Fig. 4.

EB1 directly interacts with AIM2 in vitro. A, NPC TW02 cells were transfected with empty vector or vectors encoding Flag-EB1-WT, Flag-EB1-CH, or Flag-EB1-CT. After 48 h, the cells were treated with poly (dA:dT) for 2 h and incubated for 4 h, and then harvested for immunoprecipitation using an anti-Flag matrix. The levels of AIM2 were assessed by Western blotting after immunoprecipitation. The fold-change numbers were obtained from three independent experiments. B, HK1 cells stably expressing Flag-AIM2-WT or Flag-AIM2-PYD (introduced by lentiviral infection) were treated with or without poly (dA:dT) and subjected to immunoprecipitation using an anti-Flag matrix. The levels of EB1 were assessed by Western blotting. C, Purified GST, GST-EB1-WT, GST-EB1-CH, and GST-EB1-CT fusion proteins were immobilized on glutathione agarose, and then separately incubated with purified His-AIM2-WT fusion proteins for 24 h.
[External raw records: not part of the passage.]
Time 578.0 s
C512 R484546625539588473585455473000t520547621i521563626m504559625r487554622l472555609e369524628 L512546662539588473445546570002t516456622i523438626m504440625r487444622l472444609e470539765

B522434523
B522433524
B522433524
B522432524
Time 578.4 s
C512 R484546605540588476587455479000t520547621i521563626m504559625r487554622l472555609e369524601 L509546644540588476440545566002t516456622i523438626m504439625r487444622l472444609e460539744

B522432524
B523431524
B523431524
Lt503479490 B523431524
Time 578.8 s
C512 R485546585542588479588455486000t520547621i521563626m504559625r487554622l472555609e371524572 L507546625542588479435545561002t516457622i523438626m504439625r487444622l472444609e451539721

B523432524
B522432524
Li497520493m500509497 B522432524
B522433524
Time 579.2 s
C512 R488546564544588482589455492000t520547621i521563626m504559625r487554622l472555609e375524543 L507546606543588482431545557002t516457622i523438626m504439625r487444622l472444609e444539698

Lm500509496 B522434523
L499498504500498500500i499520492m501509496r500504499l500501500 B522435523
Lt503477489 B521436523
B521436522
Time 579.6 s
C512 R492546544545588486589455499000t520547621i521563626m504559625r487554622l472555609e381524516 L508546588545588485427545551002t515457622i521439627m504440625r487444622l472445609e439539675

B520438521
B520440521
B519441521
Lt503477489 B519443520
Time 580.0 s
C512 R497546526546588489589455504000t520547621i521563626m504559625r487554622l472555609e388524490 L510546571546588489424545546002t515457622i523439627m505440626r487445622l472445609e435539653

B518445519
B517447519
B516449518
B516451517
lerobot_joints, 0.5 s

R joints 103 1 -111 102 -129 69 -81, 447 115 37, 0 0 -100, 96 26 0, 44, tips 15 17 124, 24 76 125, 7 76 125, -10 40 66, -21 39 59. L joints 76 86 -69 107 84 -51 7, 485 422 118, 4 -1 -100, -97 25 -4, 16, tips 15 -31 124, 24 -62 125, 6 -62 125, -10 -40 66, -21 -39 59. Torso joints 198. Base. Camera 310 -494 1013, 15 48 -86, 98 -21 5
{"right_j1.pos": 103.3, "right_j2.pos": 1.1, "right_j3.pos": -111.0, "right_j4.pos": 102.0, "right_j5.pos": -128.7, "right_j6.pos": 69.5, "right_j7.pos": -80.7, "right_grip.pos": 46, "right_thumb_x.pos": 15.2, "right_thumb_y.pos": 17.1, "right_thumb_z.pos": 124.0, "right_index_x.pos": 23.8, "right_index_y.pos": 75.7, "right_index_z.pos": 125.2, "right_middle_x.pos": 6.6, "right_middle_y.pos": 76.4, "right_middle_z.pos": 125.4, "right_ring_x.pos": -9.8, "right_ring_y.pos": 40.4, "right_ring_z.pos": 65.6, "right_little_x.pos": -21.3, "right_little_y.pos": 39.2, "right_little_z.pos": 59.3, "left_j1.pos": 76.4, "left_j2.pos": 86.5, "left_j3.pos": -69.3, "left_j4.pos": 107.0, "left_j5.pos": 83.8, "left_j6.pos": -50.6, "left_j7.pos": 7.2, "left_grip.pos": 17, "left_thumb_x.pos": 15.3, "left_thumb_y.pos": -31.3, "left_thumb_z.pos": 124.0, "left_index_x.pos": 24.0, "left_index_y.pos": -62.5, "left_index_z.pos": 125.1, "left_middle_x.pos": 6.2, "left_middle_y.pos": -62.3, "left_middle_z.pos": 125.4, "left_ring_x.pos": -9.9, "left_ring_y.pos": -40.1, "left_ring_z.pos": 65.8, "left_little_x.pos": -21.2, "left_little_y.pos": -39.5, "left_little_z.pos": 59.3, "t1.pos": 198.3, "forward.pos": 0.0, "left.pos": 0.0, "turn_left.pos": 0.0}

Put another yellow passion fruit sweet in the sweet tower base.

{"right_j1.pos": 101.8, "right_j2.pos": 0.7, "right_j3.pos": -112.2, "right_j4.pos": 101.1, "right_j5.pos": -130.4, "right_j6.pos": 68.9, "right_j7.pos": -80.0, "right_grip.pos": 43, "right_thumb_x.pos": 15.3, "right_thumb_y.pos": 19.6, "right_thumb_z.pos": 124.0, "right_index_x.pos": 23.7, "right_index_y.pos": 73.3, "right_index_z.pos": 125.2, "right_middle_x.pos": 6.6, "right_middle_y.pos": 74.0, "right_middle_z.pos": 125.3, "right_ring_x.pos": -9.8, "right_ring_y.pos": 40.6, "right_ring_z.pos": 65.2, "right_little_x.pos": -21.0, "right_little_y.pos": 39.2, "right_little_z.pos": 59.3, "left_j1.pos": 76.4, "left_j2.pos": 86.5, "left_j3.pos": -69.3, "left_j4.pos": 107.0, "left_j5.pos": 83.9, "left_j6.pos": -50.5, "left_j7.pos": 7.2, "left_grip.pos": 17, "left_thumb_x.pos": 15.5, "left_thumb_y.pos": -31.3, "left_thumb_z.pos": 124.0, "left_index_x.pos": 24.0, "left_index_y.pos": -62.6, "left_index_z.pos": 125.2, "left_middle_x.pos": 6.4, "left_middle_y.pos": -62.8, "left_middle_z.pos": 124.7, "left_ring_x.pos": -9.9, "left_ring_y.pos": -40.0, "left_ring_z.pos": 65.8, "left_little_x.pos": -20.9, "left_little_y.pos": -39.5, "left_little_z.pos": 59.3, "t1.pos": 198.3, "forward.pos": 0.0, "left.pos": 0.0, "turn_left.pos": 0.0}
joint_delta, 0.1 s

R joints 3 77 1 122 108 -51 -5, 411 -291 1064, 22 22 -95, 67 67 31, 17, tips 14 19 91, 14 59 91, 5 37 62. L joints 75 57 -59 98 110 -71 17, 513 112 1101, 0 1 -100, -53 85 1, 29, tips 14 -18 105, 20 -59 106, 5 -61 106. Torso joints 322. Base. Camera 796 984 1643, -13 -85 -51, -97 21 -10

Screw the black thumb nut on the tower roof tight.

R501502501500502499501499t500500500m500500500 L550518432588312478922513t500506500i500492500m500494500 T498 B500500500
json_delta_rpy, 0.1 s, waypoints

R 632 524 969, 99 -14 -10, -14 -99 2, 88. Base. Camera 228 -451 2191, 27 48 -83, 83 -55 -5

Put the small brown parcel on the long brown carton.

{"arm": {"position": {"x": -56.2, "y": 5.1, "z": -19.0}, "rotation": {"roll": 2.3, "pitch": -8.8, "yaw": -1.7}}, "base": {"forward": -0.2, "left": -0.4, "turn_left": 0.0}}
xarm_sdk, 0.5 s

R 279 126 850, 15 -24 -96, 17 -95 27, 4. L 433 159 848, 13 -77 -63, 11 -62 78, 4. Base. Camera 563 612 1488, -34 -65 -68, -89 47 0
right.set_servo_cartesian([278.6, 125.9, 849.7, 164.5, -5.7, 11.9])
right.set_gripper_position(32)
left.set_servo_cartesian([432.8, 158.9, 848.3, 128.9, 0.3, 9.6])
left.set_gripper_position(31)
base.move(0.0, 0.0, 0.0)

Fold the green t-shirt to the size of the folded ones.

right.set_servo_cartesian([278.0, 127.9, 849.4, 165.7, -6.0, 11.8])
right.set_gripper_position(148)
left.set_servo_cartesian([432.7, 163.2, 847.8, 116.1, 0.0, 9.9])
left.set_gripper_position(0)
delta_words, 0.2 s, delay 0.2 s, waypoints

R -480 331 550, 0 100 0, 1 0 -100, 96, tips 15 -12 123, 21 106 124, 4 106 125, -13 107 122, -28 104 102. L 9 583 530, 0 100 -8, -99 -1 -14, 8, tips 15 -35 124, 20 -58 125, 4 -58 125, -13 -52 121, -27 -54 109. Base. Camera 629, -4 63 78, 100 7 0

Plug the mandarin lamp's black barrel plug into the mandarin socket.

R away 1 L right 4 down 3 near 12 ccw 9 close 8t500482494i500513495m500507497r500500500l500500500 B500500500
The bound proteins were washed, and then analyzed by Western blotting with an anti-His antibody. The fold-change numbers were derived from three independent experiments. The amounts of GST fusion proteins were assessed by Coomassie blue staining. D, Purified His-AIM2-WT or His-AIM2-HIN were immobilized on Ni-charged agarose, and then incubated with purified GST-EB1-WT for 24 h. The bound proteins were washed, and then analyzed by Western blotting with an anti-GST antibody. The fold-change numbers were obtained from three independent experiments. The amount of His fusion proteins were assessed by Coomassie blue staining.